57 of 60 people found the following review helpful
4.0 out of 5 stars
Fun but not (entirely) factual, 1 Nov. 2009
I have been hooked on the Preraphaelite Brotherhood since I was a teenager. A print of Hunt's "Light of the World" adorned my bedroom wall for years, and Rossetti's damsels fired my adolescent imagination, in the days when one didn't talk about sex.

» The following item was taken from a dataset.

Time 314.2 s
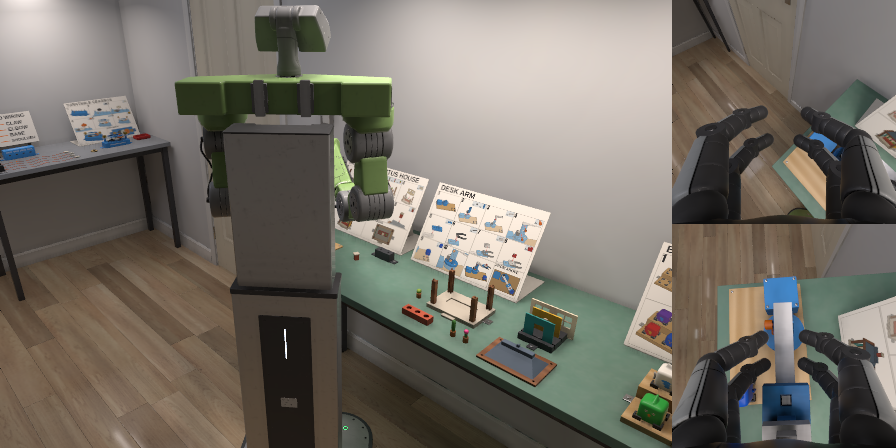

Living abroad, I missed the TV showing of "Desperate Romantics", but jumped on the DVD as soon as it came out. My first reaction was: "No! This is not they!" Rossetti all too often often comes across as a shallow cad, which he probably was. However, the final shot takes liberties, even with this libertine. We see him gambolling across the grass with his book of poems under his arm, having exhumed them from wife Lizzy's grave. What we are not told in the film is that he then suffered extreme guilt, which probably contributed ultimately to his substance abuse and mental breakdown. We are left at the end of the series with the feeling that he got away with living fast and loose. As far as the other characters go, Hunt's religious fervour is beautifully portrayed, and Ruskin is just how I imagine him to have been, intellectual, dignified, but lacking in masculinity. Millais comes across as priggish and boring, where he was arguably the most brilliant of the painters in question. But who the heck is Fred? It jars to have an omniscient narrator commenting on these larger-than-life figures, especially as he never existed. The women, without exception, are beautifully chosen, and, to use the Preraphaelite term, stunners.
My opinion: Once past the first episode, I suspended my disbelief, and became, yes, hooked. The whole thing is a romp, raunchy, sexy, modern, fun. The opening titles and the introductory music are superb, and there is definitely enough truth in the storyline to present a fascinating picture of these incredible men (and women). Watch it!